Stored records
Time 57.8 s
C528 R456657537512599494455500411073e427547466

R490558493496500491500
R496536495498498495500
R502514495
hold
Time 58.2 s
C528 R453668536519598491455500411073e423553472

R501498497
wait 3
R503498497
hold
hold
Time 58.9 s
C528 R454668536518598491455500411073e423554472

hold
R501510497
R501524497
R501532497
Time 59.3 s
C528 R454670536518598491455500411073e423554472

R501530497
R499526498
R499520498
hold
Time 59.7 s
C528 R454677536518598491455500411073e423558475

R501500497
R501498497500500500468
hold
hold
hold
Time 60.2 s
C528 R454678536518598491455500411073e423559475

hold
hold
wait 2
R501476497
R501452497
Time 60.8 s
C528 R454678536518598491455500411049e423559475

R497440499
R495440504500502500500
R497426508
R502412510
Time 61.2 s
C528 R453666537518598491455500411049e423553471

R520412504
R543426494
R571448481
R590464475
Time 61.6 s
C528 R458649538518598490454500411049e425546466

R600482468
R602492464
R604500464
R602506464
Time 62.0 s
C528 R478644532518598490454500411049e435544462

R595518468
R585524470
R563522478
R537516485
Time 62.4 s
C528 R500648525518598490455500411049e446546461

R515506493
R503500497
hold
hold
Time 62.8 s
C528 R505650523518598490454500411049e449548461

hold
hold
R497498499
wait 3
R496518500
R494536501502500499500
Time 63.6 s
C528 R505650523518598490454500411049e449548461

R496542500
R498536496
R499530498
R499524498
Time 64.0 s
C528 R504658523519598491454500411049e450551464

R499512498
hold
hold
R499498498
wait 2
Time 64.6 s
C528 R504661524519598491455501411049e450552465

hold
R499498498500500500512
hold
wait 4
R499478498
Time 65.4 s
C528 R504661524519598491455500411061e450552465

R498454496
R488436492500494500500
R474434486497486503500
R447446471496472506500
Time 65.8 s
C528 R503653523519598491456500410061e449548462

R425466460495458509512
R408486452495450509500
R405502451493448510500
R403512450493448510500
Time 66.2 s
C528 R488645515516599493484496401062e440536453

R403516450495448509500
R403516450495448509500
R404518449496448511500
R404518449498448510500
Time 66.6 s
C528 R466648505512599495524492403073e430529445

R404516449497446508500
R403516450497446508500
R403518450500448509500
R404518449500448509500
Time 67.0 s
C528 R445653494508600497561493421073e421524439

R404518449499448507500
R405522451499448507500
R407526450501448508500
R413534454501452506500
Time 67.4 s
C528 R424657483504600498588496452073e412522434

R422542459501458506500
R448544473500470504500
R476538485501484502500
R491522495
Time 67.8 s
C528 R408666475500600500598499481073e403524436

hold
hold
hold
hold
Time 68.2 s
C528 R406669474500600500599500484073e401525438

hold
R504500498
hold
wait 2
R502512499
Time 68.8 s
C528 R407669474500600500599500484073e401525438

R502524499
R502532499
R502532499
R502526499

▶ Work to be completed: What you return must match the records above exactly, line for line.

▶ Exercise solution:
Time 57.8 s
C528 R456657537512599494455500411073e427547466

R490558493496500491500
R496536495498498495500
R502514495
hold
Time 58.2 s
C528 R453668536519598491455500411073e423553472

R501498497
wait 3
R503498497
hold
hold
Time 58.9 s
C528 R454668536518598491455500411073e423554472

hold
R501510497
R501524497
R501532497
Time 59.3 s
C528 R454670536518598491455500411073e423554472

R501530497
R499526498
R499520498
hold
Time 59.7 s
C528 R454677536518598491455500411073e423558475

R501500497
R501498497500500500468
hold
hold
hold
Time 60.2 s
C528 R454678536518598491455500411073e423559475

hold
hold
wait 2
R501476497
R501452497
Time 60.8 s
C528 R454678536518598491455500411049e423559475

R497440499
R495440504500502500500
R497426508
R502412510
Time 61.2 s
C528 R453666537518598491455500411049e423553471

R520412504
R543426494
R571448481
R590464475
Time 61.6 s
C528 R458649538518598490454500411049e425546466

R600482468
R602492464
R604500464
R602506464
Time 62.0 s
C528 R478644532518598490454500411049e435544462

R595518468
R585524470
R563522478
R537516485
Time 62.4 s
C528 R500648525518598490455500411049e446546461

R515506493
R503500497
hold
hold
Time 62.8 s
C528 R505650523518598490454500411049e449548461

hold
hold
R497498499
wait 3
R496518500
R494536501502500499500
Time 63.6 s
C528 R505650523518598490454500411049e449548461

R496542500
R498536496
R499530498
R499524498
Time 64.0 s
C528 R504658523519598491454500411049e450551464

R499512498
hold
hold
R499498498
wait 2
Time 64.6 s
C528 R504661524519598491455501411049e450552465

hold
R499498498500500500512
hold
wait 4
R499478498
Time 65.4 s
C528 R504661524519598491455500411061e450552465

R498454496
R488436492500494500500
R474434486497486503500
R447446471496472506500
Time 65.8 s
C528 R503653523519598491456500410061e449548462

R425466460495458509512
R408486452495450509500
R405502451493448510500
R403512450493448510500
Time 66.2 s
C528 R488645515516599493484496401062e440536453

R403516450495448509500
R403516450495448509500
R404518449496448511500
R404518449498448510500
Time 66.6 s
C528 R466648505512599495524492403073e430529445

R404516449497446508500
R403516450497446508500
R403518450500448509500
R404518449500448509500
Time 67.0 s
C528 R445653494508600497561493421073e421524439

R404518449499448507500
R405522451499448507500
R407526450501448508500
R413534454501452506500
Time 67.4 s
C528 R424657483504600498588496452073e412522434

R422542459501458506500
R448544473500470504500
R476538485501484502500
R491522495
Time 67.8 s
C528 R408666475500600500598499481073e403524436

hold
hold
hold
hold
Time 68.2 s
C528 R406669474500600500599500484073e401525438

hold
R504500498
hold
wait 2
R502512499
Time 68.8 s
C528 R407669474500600500599500484073e401525438

R502524499
R502532499
R502532499
R502526499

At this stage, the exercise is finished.